The initial results of a Phase II study evaluating the efficacy and tolerability of the combination of lenalidomide and ofatumumab in patients with relapsed CLL was recently presented at the 2010 American Society of Hematology meeting.20 In this trial, ofatumumab was administered IV weekly for four weeks (300 mg week 1, 1000 mg week 2, and all subsequent doses), then monthly for months 2–6 and once every two months for months 7–24. Lenalidomide was given orally at a dose of 10 mg daily, starting on day 9 and continued daily. The treatment duration was 24 months. Results for the first 16 of 40 planned patients who have been on study for at least three months were presented. Four patients (25%) were refractory to fludarabine and all patients had received prior rituximab. Ten of the 16 evaluable patients achieved a response (two complete responses [13%], eight partial responses [50%]) for an objective response rate of 63%. Four patients with stable disease were continuing on treatment. The most common Grade 3–4 treatment-related adverse events observed were neutropenia (eight patients, 50%) and anemia (two patients, 13%). Lenalidomide-associated tumor flare reaction was limited to Grade 1 in two patients (13%). The authors concluded that the combination was therapeutically active in patients with relapsed CLL and was well tolerated.

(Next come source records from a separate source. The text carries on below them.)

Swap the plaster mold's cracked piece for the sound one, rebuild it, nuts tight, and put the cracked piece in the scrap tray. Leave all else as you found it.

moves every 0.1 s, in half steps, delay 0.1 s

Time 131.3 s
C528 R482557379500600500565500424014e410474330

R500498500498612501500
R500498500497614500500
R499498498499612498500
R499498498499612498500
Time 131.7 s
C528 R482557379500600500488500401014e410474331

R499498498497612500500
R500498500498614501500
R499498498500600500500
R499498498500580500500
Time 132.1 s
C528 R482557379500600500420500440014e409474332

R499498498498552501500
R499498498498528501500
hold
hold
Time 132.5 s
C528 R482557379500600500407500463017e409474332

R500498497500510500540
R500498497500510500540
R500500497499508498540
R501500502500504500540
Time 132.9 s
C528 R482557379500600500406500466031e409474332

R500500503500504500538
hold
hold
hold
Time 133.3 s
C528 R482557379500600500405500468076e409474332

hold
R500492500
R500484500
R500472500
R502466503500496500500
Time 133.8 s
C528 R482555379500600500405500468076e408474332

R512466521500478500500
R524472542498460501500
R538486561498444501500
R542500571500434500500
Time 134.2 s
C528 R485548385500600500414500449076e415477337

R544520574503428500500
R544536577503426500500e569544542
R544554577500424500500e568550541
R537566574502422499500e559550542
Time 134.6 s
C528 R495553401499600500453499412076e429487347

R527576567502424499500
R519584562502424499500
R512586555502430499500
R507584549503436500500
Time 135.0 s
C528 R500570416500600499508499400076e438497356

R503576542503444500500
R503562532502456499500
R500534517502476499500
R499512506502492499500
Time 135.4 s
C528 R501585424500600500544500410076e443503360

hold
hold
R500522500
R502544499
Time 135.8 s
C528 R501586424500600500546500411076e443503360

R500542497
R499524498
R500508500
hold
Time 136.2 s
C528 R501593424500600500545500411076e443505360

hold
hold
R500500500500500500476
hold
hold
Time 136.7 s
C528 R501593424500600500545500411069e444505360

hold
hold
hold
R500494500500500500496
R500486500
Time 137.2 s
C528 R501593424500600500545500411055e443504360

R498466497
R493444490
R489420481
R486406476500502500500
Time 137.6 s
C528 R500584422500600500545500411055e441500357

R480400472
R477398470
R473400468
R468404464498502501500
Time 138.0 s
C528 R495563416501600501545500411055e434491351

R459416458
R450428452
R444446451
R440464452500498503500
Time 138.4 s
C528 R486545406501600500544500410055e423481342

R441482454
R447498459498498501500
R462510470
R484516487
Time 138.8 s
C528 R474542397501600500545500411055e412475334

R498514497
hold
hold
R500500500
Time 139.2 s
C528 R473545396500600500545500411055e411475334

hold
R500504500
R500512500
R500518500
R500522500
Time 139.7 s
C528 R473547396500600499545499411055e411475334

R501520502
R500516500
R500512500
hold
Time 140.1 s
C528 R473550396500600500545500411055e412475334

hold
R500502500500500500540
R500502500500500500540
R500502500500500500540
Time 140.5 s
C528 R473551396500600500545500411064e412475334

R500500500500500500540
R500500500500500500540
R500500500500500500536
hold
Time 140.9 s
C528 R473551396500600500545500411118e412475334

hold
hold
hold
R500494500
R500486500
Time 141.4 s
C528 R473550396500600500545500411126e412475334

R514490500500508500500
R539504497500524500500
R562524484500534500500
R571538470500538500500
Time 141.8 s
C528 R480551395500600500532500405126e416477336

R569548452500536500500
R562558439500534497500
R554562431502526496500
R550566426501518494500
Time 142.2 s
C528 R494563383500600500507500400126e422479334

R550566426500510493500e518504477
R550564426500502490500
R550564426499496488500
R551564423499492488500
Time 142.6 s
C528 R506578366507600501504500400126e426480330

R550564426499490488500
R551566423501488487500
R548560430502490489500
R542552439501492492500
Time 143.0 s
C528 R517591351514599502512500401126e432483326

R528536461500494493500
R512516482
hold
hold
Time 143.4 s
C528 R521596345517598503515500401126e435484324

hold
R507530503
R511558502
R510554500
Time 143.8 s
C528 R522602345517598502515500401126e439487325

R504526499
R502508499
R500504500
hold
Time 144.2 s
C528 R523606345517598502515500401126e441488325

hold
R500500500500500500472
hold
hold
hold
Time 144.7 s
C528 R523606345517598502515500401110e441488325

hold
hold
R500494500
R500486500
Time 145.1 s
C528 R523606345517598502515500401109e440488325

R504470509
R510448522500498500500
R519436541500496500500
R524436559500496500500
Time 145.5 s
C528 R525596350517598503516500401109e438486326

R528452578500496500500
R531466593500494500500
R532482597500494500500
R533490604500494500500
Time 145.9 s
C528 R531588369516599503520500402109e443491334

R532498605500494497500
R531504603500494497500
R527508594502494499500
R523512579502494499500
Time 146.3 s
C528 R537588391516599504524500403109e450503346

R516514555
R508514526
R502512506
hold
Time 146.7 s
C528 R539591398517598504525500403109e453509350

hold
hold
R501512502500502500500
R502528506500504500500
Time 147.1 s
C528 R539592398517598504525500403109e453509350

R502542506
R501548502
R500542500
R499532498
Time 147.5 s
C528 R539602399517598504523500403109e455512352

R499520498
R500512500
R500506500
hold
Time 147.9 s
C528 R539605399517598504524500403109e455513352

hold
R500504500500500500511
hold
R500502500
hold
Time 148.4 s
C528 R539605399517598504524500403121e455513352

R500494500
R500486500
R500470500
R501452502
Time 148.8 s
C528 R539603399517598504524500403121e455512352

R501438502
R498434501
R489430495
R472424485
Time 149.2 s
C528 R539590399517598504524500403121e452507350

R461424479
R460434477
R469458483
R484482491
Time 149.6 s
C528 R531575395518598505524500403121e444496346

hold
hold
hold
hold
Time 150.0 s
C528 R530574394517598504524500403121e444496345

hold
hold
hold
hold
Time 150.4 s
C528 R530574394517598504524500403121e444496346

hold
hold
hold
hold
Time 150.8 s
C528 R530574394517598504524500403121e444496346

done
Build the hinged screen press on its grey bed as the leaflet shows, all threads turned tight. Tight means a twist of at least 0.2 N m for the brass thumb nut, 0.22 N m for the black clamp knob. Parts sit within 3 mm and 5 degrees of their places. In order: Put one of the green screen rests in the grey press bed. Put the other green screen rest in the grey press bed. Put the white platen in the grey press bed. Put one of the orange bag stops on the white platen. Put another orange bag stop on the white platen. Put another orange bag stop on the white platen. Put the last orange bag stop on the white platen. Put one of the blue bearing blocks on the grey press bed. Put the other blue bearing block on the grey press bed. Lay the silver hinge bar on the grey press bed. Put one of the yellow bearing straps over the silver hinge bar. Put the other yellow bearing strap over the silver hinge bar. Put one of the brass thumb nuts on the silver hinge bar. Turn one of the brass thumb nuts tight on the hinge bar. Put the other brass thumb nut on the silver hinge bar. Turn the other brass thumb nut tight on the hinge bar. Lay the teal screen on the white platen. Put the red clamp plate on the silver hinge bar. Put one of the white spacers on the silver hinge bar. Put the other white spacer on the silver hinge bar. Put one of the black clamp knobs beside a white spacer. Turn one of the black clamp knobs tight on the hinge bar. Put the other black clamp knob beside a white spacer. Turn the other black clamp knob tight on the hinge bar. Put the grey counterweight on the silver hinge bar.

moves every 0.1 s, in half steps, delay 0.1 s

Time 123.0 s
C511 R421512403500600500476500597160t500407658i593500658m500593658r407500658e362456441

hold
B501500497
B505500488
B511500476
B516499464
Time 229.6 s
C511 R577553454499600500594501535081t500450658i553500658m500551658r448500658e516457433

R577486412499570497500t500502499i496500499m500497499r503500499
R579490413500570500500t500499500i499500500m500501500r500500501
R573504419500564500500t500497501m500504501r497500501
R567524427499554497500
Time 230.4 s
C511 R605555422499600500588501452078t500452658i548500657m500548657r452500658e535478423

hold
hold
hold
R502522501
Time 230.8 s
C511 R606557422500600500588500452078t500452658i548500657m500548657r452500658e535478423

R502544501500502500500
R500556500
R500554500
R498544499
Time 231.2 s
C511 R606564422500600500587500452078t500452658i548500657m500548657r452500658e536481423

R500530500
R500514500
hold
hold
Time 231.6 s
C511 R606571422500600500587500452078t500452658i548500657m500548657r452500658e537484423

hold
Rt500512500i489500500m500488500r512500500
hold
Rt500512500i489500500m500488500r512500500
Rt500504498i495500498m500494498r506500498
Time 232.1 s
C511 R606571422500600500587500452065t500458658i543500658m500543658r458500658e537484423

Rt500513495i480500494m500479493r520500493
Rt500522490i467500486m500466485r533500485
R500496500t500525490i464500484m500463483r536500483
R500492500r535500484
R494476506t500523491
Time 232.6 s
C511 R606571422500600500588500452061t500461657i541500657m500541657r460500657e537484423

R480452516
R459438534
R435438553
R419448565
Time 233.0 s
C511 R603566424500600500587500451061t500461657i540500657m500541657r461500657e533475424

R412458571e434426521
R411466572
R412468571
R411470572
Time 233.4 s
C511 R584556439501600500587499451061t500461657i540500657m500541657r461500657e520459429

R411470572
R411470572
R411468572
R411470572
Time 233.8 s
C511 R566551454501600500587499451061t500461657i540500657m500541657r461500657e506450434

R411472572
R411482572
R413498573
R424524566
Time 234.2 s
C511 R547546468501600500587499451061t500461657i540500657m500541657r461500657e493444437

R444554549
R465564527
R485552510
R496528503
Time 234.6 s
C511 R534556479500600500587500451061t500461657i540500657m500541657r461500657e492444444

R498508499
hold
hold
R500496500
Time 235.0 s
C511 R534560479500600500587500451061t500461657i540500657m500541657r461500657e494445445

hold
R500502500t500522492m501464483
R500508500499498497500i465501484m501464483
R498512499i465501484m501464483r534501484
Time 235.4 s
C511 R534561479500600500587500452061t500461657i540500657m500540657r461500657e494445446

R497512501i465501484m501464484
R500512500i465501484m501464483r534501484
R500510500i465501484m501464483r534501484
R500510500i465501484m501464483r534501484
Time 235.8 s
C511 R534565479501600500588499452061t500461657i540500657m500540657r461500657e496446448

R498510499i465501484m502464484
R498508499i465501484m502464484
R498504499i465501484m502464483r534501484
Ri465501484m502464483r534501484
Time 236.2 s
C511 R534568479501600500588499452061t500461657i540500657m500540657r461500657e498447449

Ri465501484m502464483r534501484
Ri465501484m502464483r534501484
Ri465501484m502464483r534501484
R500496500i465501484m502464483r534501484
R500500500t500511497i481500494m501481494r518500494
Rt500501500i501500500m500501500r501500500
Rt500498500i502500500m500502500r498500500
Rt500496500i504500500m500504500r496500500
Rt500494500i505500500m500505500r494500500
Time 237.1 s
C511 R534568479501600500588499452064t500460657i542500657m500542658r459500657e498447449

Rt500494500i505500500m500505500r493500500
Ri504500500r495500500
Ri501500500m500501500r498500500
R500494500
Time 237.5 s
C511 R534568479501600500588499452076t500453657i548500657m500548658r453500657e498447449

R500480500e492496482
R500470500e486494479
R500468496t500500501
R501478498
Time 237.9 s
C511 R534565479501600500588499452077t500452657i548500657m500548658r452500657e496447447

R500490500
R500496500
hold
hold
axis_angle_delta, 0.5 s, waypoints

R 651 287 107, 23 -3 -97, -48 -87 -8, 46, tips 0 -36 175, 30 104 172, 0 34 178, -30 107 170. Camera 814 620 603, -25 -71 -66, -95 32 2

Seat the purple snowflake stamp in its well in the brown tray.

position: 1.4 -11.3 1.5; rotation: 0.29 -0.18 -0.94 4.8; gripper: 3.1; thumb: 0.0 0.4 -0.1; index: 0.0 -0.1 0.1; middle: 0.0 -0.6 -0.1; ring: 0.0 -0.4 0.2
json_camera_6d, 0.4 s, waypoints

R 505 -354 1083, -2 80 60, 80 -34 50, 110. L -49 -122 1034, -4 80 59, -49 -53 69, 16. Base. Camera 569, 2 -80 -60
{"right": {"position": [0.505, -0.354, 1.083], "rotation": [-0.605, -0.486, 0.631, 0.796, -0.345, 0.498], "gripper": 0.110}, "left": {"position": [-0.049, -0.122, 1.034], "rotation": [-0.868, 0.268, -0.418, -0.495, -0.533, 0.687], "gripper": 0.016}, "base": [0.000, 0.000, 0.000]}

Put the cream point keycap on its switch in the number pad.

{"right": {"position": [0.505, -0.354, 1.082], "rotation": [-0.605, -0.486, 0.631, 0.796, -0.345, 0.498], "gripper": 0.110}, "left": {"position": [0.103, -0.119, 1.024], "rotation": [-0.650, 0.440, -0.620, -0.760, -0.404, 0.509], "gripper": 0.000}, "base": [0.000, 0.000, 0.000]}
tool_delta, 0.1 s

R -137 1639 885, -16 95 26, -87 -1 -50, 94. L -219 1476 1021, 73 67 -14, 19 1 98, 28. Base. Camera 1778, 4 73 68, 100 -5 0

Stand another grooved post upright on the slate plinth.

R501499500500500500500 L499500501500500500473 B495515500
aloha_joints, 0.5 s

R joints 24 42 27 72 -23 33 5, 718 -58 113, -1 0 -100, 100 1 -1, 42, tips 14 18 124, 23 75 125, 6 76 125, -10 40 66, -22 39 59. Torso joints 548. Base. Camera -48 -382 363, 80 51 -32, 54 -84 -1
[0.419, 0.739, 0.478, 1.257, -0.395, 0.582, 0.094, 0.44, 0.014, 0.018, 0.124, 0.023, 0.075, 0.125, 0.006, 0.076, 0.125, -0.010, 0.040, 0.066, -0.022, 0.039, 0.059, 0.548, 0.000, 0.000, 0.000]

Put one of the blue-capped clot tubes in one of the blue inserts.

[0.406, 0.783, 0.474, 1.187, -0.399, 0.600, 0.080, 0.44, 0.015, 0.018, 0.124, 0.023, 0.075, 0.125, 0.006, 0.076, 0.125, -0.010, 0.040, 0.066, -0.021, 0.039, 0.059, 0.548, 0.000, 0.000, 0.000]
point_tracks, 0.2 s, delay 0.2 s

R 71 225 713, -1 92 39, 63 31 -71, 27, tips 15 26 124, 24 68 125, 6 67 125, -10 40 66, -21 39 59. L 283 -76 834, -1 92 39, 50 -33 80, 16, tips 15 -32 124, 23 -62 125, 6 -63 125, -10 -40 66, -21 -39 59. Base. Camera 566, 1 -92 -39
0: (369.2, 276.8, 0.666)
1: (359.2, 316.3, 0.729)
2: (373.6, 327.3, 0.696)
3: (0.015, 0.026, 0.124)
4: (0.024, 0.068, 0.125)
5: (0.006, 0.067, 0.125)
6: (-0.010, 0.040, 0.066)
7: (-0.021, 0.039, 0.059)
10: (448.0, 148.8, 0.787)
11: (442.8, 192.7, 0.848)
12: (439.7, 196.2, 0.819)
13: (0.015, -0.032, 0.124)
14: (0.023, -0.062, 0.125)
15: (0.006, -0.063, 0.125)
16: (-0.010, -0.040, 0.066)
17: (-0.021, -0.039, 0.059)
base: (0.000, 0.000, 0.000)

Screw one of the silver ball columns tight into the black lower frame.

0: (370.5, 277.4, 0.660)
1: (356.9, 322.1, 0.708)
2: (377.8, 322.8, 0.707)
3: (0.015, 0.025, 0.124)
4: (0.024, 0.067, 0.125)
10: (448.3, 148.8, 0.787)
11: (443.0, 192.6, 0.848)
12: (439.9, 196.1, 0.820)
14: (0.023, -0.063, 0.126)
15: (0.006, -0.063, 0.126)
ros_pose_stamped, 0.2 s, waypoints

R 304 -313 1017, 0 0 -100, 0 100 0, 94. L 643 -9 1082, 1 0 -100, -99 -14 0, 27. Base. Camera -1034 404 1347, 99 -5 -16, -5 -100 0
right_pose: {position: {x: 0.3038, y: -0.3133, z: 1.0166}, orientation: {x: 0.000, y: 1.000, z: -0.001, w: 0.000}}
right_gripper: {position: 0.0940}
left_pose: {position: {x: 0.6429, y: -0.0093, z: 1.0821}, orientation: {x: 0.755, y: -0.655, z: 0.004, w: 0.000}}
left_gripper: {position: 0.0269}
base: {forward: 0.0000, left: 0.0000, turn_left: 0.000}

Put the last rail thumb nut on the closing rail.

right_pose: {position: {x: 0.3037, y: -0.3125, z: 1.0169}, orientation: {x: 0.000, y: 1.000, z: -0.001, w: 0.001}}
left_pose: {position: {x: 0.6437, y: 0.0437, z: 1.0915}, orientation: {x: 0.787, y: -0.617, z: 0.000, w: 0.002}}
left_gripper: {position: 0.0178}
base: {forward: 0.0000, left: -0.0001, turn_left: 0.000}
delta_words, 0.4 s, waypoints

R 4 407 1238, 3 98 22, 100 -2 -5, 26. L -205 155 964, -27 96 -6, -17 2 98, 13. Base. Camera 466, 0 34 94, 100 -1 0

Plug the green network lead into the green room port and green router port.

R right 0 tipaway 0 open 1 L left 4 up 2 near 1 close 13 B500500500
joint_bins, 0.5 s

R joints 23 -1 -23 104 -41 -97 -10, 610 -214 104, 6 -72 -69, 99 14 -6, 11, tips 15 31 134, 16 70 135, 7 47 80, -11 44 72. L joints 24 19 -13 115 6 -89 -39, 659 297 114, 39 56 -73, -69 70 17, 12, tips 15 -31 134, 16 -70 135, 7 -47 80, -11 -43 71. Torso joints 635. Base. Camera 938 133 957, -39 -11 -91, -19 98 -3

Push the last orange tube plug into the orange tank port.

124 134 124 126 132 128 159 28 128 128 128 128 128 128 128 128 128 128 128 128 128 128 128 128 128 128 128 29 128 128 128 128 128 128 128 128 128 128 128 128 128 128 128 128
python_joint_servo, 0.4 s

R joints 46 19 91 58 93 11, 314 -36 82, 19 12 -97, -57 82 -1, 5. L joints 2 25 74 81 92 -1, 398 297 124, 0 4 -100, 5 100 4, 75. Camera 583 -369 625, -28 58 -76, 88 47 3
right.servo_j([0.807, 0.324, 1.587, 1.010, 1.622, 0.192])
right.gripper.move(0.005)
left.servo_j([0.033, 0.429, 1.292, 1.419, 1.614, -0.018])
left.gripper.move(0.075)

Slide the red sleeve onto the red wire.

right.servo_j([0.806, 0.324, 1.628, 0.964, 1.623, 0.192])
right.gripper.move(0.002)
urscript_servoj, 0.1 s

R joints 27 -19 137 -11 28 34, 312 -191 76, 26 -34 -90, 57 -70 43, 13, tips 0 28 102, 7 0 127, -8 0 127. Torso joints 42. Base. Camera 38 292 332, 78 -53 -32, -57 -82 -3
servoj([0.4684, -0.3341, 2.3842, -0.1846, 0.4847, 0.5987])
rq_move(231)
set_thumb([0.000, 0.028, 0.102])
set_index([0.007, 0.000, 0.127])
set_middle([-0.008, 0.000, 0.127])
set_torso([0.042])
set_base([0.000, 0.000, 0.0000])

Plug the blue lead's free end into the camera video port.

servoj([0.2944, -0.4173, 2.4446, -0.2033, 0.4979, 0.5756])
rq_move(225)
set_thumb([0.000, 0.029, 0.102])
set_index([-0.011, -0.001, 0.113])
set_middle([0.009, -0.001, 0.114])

The combination of high-dose methylprednisolone and ofatumumab was recently reported in patients with CLL not considered to be good candidates for chemotherapy due to comorbidities, poor performance status, profound cytopenia, or refractory status to fludarabine and/or alemtuzumab.21 Eight patients with progressive, symptomatic CLL were treated with high-dose methylprednisolone 1 g/m2 IV daily every 28 days for three consecutive cycles, and a single dose of ofatumumab 300 mg, followed by 11 doses of 2000 mg over a six-month period. The median patient age was 69 years, and the median number of prior treatments was 4.5, including four patients who had previously received high-dose methylprednisolone and rituximab and two patients who had undergone matched unrelated donor stem cell transplantation. All patients had been previously treated with rituximab, 75% had failed or were intolerant to fludarabine and/or alemtuzumab, and 75% had high-risk prognostic markers, including unfavorable cytogenetics, unmutated IgVH region genes, or high expression levels of zeta-associated protein. Most of the patients had bulky disease and splenomegaly. All patients completed the planned therapy with no major side effects or toxicities. There was no evidence of marrow suppression, and even patients with pancytopenia improved their peripheral blood counts with this salvage regimen. The objective response rate was 50% (four partial remissions), 25% of patients had stable disease, and the remainder showed progressive disease. These data suggest that the combination of high-dose methylprednisolone and ofatumumab is a safe and effective salvage regimen for high-risk CLL patients who otherwise would not be candidates for additional treatment. Further clinical studies of this combination are warranted.

Conclusion

Ofatumumab has significant antileukemic activity, and offers another effective agent with which to improve the outcome of patients with CLL/SLL. Further studies will clarify the optimal dose and time to use this drug. CLL refractory to fludarabine is a high-risk disease that has very few treatment options. In this regard, ofatumumab seems to be an effective agent. However, in the previously untreated CLL setting, we do not believe any of the current studies can justify using this therapy over one of the other more established and cost-effective regimens, such as fludarabine, cyclophosphamide, and rituximab. Ongoing clinical trials will determine the role of ofatumumab in CLL in both the upfront and the relapsed setting. Furthermore, randomized Phase III clinical trials will be required to determine if ofatumumab is a clinical advance over rituximab.